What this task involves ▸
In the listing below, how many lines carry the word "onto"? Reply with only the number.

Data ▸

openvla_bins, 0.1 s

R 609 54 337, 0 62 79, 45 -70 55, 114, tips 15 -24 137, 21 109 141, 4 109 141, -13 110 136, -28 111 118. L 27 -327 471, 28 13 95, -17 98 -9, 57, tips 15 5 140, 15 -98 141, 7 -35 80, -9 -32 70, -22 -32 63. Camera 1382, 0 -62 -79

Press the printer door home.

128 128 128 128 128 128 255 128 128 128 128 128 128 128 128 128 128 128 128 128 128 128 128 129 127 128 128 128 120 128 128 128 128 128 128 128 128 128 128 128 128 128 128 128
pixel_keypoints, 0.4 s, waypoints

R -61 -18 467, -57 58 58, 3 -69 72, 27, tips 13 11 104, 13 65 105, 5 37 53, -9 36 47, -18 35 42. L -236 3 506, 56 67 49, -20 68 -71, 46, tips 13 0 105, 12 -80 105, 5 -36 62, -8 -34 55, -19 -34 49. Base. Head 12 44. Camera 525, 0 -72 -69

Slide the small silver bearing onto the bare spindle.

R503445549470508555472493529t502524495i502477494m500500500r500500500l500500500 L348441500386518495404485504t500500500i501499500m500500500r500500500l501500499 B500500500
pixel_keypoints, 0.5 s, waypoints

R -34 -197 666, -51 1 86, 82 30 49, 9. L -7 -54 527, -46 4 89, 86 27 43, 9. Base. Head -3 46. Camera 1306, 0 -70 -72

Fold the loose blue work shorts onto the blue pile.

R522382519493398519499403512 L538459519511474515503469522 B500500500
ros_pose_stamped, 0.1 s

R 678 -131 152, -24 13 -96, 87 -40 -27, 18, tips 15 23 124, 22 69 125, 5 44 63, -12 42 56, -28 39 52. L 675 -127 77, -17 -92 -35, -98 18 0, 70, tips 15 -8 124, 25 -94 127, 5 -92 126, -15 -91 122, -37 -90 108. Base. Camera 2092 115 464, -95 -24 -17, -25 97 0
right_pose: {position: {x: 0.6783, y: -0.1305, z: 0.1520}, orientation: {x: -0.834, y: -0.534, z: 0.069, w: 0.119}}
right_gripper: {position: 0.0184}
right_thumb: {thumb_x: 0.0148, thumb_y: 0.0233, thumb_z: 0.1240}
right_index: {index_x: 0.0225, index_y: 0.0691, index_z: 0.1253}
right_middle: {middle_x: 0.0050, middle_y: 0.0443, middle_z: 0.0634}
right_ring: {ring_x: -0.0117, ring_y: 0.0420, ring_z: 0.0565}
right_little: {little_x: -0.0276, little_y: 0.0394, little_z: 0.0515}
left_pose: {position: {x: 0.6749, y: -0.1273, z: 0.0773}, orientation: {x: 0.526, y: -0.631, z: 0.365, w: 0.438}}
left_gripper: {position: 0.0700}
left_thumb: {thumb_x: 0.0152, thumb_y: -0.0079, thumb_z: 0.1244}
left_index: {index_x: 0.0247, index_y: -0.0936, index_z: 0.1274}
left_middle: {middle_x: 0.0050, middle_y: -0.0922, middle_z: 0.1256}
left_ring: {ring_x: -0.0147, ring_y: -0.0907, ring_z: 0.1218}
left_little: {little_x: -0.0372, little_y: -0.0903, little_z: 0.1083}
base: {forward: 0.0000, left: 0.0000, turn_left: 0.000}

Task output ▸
2